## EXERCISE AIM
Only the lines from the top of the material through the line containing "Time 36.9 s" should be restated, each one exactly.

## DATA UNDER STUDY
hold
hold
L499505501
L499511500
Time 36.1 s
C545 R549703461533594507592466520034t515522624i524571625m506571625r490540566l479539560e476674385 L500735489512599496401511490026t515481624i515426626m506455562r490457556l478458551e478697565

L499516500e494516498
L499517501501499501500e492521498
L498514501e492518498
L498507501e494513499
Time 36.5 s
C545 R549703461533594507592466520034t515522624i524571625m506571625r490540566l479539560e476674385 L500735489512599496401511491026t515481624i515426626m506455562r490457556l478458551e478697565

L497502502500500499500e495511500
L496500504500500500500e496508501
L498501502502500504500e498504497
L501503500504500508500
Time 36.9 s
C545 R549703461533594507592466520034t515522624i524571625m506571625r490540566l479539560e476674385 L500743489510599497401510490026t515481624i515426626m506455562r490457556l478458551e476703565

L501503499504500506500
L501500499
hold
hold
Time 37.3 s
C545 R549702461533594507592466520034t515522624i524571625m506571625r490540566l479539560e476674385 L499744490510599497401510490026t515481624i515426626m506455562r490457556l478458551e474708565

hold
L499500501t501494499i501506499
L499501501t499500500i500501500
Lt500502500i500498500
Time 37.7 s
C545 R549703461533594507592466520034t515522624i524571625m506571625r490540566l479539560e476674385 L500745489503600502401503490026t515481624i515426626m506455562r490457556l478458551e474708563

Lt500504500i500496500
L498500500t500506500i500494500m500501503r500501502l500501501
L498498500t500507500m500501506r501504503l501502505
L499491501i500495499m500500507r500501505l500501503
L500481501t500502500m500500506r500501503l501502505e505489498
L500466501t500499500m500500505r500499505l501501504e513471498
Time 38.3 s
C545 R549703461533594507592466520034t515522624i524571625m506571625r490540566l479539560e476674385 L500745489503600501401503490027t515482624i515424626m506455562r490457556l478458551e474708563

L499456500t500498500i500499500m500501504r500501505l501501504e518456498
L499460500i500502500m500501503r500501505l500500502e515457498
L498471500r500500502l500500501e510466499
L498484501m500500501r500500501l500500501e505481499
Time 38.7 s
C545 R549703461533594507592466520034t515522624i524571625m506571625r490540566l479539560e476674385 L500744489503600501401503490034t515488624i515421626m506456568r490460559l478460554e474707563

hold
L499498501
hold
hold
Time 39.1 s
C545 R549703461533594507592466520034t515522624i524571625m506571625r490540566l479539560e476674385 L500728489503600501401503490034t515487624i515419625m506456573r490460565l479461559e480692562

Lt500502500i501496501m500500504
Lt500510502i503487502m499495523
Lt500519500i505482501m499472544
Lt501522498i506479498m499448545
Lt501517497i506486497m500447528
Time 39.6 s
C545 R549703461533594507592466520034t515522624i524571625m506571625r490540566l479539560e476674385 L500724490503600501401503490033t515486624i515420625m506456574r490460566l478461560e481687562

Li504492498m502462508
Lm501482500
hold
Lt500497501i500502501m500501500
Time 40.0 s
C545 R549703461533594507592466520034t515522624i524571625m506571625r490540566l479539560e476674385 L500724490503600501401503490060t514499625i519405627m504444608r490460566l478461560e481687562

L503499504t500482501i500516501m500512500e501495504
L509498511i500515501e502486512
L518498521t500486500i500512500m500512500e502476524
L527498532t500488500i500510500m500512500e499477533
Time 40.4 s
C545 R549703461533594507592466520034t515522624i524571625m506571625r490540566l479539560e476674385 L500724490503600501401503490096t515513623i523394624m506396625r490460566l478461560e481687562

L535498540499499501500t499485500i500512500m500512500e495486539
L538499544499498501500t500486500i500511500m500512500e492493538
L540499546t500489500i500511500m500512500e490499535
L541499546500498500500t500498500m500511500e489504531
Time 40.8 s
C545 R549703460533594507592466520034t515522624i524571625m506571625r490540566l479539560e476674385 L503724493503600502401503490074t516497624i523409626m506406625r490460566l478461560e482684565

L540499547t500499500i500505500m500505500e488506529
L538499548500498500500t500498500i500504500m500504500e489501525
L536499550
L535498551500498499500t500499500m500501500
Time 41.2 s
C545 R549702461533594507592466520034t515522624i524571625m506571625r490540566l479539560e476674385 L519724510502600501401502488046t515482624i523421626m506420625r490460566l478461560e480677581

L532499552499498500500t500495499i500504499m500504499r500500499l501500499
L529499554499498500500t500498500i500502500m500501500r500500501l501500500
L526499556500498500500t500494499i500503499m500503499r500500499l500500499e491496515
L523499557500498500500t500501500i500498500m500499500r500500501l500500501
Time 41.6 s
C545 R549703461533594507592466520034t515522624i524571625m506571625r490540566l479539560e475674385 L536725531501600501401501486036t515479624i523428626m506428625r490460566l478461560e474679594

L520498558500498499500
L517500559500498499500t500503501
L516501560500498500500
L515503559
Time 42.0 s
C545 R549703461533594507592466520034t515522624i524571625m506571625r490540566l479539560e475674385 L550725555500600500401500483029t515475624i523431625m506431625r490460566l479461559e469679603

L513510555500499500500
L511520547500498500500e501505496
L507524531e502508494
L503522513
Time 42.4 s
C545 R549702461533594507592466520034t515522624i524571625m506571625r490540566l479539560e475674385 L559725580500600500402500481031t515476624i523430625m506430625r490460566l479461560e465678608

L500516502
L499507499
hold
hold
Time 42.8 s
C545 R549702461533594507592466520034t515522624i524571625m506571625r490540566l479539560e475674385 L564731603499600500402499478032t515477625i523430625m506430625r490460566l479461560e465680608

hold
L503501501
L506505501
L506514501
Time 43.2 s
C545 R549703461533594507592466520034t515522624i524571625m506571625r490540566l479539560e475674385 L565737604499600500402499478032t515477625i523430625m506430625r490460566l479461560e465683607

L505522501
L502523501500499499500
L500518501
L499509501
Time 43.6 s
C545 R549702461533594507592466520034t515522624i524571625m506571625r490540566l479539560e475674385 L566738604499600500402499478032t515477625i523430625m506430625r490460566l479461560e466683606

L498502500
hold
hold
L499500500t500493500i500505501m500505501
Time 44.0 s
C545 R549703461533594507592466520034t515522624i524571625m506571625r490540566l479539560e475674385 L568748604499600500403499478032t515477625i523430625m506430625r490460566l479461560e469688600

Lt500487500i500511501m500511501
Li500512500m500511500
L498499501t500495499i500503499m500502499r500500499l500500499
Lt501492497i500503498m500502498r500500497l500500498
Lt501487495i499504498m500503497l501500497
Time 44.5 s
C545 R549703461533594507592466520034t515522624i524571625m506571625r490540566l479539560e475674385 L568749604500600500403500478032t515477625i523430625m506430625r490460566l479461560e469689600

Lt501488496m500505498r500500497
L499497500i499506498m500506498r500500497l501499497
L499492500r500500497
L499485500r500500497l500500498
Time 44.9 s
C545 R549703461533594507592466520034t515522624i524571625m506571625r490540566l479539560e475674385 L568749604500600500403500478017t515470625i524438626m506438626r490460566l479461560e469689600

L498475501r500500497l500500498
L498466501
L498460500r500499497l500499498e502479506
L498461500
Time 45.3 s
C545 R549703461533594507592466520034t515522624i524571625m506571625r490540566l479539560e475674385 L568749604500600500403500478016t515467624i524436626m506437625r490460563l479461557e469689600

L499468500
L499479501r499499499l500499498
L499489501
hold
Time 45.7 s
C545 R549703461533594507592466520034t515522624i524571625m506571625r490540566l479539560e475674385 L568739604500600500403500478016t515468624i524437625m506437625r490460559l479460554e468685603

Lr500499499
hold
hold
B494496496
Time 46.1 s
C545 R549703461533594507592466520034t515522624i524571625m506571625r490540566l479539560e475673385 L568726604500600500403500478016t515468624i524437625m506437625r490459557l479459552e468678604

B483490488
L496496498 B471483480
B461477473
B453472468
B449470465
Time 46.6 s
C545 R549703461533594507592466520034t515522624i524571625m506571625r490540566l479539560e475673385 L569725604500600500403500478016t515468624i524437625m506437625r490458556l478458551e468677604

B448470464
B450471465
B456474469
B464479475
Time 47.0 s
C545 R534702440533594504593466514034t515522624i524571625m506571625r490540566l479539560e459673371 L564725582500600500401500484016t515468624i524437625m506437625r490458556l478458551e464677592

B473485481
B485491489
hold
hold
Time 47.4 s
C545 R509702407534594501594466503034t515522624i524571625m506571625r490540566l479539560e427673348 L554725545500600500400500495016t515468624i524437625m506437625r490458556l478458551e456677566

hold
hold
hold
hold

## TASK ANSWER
hold
hold
L499505501
L499511500
Time 36.1 s
C545 R549703461533594507592466520034t515522624i524571625m506571625r490540566l479539560e476674385 L500735489512599496401511490026t515481624i515426626m506455562r490457556l478458551e478697565

L499516500e494516498
L499517501501499501500e492521498
L498514501e492518498
L498507501e494513499
Time 36.5 s
C545 R549703461533594507592466520034t515522624i524571625m506571625r490540566l479539560e476674385 L500735489512599496401511491026t515481624i515426626m506455562r490457556l478458551e478697565

L497502502500500499500e495511500
L496500504500500500500e496508501
L498501502502500504500e498504497
L501503500504500508500
Time 36.9 s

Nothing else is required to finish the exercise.